Recorded at Laughing Coyote, Redwood Valley, California; Fantasy Studios, Berkeley, California. Includes liner notes by Holly Near.
Personnel: Andre dos Santos Morgan, Joey Blake (vocals); Nina Gerber (guitar); June Millington (electric guitar); Mark Ford (harmonica); Ellen Seeling (flugelhorn); John Bucchino (piano, keyboards); Adrienne Torf (keyboards); Jackeline Rago (drums, maracas, reco-reco, surdo); Janelle Burdell (drums).
Audio Mixer: Gary Mankin.
Recording information: Laughing Coyote Studio, Fantasy Studio, CA.
Photographer: Pat Hunt.
Arranger: Holly Near.
Holly Near fans waited a long time for this one. Her last studio album on which the majority of the songs were new and original compositions was 1987's Don't Hold Back, and one must go back to 1984's Watch Out! to find an album on which she expressed her political views in her own songs across an entire disc. On Edge, Near is the writer of eight out of 13 tracks, and she is back to talking about the issues she has supported throughout her career. The leadoff track, "Fired Up!," explores the way in which "our society fails" children; "Planet Called Home" takes a historical look at global decline and what can be done about it; "1000 Grandmothers" naively but winningly posits the potential political power of little old ladies; "Kids Are Gonna Love" supports interracial and homosexual love; and "I Ain't Afraid" worries about the threat posed by religious extremists.

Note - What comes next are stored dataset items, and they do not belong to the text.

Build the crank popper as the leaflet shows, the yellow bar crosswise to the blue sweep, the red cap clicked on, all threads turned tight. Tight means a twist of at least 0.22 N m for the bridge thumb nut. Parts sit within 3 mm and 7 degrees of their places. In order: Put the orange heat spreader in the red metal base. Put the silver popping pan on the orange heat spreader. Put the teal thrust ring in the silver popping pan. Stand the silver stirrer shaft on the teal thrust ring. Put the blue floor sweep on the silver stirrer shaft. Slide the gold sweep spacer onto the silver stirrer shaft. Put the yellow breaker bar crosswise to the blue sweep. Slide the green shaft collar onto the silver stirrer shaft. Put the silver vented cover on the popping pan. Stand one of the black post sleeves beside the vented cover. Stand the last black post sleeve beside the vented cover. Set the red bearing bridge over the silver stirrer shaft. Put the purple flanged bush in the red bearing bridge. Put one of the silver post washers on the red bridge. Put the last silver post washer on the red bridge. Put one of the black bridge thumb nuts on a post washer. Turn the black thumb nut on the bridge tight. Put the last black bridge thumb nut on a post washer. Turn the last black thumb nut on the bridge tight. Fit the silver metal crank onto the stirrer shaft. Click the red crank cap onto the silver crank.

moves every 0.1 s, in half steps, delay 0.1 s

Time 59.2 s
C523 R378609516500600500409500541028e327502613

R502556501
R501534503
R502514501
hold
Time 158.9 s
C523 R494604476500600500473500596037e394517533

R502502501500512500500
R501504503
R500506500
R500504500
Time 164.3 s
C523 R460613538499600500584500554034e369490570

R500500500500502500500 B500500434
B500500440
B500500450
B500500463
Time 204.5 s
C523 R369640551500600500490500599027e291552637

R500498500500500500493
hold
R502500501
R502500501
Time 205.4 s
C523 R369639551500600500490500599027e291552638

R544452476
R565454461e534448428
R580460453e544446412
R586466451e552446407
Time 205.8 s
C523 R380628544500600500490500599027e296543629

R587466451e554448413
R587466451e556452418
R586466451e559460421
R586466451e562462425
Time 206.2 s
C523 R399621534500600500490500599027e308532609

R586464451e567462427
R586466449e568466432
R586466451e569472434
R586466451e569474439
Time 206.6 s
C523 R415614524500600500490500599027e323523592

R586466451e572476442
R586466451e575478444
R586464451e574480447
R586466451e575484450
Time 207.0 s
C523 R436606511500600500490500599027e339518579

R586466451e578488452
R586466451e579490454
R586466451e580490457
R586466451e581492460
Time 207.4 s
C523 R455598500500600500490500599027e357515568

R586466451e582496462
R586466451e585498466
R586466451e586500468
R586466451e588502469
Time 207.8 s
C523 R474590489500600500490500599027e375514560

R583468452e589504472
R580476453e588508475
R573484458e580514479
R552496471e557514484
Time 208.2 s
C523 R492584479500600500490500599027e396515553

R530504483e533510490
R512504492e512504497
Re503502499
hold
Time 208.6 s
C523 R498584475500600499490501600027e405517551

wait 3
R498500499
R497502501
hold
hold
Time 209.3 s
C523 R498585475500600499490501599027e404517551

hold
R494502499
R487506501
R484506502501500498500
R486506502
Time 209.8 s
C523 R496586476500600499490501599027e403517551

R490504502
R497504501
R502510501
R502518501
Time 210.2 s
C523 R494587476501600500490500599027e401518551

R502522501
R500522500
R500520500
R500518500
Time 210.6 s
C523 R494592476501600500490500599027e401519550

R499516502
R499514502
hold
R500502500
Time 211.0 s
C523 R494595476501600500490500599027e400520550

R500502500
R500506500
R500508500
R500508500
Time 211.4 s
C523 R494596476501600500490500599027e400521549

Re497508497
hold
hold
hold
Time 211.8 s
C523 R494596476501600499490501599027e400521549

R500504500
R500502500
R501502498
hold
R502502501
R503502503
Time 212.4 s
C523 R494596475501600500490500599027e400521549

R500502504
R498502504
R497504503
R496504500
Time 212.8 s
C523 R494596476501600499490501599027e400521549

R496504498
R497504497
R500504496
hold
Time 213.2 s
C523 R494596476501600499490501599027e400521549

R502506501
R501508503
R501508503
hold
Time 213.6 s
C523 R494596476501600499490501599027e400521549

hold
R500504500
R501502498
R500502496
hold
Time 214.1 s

Politics also enters into some of Near's cover choices. She reclaims Cheryl Wheeler's anti-gun anthem "If It Were Up to Me" from the distortion it received at the hands of Garth Brooks' Chris Gaines character, discusses AIDS in "Love Don't Need a Reason" (by Michael Callen, Peter Allen, and Marsha Malamet), and reflects on the environmental cycle in Harry Nilsson's "Think About Your Troubles." Employing a relatively spare production, she manages a variety of musical styles, from the rock of "If It Were Up to Me" and a cover of Timbuk 3's "Standard White Jesus" to the a cappella of her own "Uh Huh" and the Latin American sound of her cover of Paul Simon's "Further to Fly." There are even songs such as "Fired Up!" that recall the piano-based music of her earliest recordings.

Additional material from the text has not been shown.